You are viewing a plain text version of this content. The canonical link for it is here.
Posted to commits@spark.apache.org by ml...@apache.org on 2017/02/28 14:17:37 UTC
spark git commit: [SPARK-14489][ML][PYSPARK] ALS unknown user/item
prediction strategy
Repository: spark
Updated Branches:
refs/heads/master 9b8eca65d -> b40546651
[SPARK-14489][ML][PYSPARK] ALS unknown user/item prediction strategy
This PR adds a param to `ALS`/`ALSModel` to set the strategy used when encountering unknown users or items at prediction time in `transform`. This can occur in 2 scenarios: (a) production scoring, and (b) cross-validation & evaluation.

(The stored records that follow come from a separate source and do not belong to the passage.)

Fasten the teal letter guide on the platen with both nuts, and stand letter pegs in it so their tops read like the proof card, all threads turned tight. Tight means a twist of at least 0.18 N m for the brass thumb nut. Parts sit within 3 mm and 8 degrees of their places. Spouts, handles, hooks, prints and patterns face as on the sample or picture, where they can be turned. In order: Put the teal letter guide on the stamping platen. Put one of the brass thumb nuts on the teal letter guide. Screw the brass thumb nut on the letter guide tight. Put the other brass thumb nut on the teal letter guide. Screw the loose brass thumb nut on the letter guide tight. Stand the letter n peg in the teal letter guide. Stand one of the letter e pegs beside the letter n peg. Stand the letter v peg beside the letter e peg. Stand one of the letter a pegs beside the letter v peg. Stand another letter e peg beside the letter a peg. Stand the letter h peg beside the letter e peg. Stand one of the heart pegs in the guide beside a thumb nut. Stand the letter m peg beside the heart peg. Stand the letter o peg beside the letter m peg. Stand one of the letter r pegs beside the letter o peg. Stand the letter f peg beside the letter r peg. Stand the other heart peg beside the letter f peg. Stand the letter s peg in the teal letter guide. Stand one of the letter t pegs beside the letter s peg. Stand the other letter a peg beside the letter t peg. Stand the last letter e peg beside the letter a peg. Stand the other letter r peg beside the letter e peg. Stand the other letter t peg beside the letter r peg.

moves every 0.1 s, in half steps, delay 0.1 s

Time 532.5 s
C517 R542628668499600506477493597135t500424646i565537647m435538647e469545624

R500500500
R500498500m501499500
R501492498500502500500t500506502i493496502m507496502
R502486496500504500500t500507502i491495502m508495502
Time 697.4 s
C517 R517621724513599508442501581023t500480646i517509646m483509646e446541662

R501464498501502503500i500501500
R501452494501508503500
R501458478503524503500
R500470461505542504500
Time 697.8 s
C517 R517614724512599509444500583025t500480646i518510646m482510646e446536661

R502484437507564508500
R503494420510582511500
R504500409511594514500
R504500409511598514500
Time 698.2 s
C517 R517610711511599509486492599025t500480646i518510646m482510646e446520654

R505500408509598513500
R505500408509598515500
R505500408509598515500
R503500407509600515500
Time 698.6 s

The current behavior returns `NaN` if a user/item is unknown. In scenario (b), this can easily occur when using `CrossValidator` or `TrainValidationSplit` since some users/items may only occur in the test set and not in the training set. In this case, the evaluator returns `NaN` for all metrics, making model selection impossible.
The new param, `coldStartStrategy`, defaults to `nan` (the current behavior). The other option supported initially is `drop`, which drops all rows with `NaN` predictions. This flag allows users to use `ALS` in cross-validation settings. It is made an `expertParam`. The param is made a string so that the set of strategies can be extended in future (some options are discussed in [SPARK-14489](https://issues.apache.org/jira/browse/SPARK-14489)).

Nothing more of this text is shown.